The pictures above are of the corridor on the third floor and the lobby of the school building, respectively.
Laboratory Scenario Testing
A field run was performed on the robot, using the revo_lds.lua file that comes with the Cartographer algorithm to build the map and query the frame_id based on the LiDAR and the IMU hardware configuration.
The tf tree is shown in
Figure 8 when fusing the IMU data.
The actual path when building the map on the third floor of the laboratory building is shown in
Figure 9.
The following figure shows a scanned build of the robot in the third-floor corridor scene. After saving the map information, the 2D raster map is visualized on the PC side by rviz software.
Figure 10 shows the rendering effect of the laboratory corridor. The images from left to right show the rendering result of the original algorithm, the rendering mark of the original algorithm with IMU, and the rendering effect of the improved algorithm with IMU;
Figure 11 shows the architectural impact of the teaching building lobby and the images from left to right are shown as above. The figure shows that after the effect is applied, the scanned map is more accurate than the original map, and the effects increase in sequence.
6. Conclusions
In this paper, a new map-building algorithm is proposed for the inaccuracy of Cartographer algorithm position fusion, the existence of dense point-cloud data with high computational volume, and the low accuracy and efficiency of map construction. To reduce the diffusivity of the point-cloud data after voxel filter processing, this paper adopts the secondary filtering method of PCL library radius filtering.

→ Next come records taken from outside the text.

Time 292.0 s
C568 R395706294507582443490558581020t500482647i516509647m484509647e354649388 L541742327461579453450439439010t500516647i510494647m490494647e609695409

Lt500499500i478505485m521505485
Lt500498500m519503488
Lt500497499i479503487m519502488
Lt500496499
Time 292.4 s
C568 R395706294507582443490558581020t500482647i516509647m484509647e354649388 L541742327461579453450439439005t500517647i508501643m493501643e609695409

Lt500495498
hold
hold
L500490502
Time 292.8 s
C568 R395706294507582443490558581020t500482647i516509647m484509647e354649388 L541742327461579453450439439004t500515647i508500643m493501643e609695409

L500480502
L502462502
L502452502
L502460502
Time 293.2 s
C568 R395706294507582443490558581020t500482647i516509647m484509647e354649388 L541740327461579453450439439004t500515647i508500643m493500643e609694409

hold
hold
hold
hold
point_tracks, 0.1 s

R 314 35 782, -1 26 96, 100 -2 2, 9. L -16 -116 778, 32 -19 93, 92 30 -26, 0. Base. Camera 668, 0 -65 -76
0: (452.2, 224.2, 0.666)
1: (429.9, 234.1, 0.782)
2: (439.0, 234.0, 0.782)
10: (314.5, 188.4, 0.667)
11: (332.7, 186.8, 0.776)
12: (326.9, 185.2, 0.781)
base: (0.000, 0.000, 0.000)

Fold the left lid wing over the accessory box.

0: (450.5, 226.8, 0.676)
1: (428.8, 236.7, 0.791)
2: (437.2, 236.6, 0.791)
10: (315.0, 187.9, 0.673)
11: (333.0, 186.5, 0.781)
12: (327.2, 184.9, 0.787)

By setting the thresholds for the filter radius and the number of point clouds, the point clouds that do not satisfy the threshold conditions within the specified radius range are effectively filtered out, accelerating the speed of point-cloud preprocessing and improving the algorithm’s efficiency. At the same time, the multi-sensor-fusion method is adopted to fuse the IMU data information with the algorithm after preprocessing to enhance the effectiveness of the front-end map construction and the back-end loopback detection and ultimately to realize the construction of high-precision maps. By comparing and analyzing the experimental results of the original algorithm and the improved algorithm to construct the map, in the environment of the long corridor of the experimental building, the absolute error of measuring and analyzing the obstacles is reduced by 0.06 m, and the relative error is decreased by 1.63%; in the environment of the hall of the teaching building, the absolute error of measuring and analyzing the longest side of the map is reduced by 1.121 m. The relative error is decreased by 5.52%. In addition, during the experimental run, the CPU occupancy of the optimized algorithm is around 59.5%, while the CPU occupancy of the original algorithm averages 67% and sometimes spikes to 75%. This paper concludes that the fusion of inertial sensors based on the improved algorithm can improve the efficiency and accuracy of map-building. This paper concludes that the fusion of inertial sensors based on improved algorithms can improve the efficiency and accuracy of map-building.
In the future, in addition to the algorithms in this paper, there are sub-tasks such as loopback detection, position recovery, and sliding window optimization that plays an optimization role for map-building and localization in SLAM tasks—integrating these sub-tasks in the priority definition algorithm and network inference model to reach multi-task joint learning and realize the unity of multi-modal, multi-task, and real-time. Joint multi-task learning with correlation can also improve the performance of localization and map-building, which is one of the sub-directions worth studying.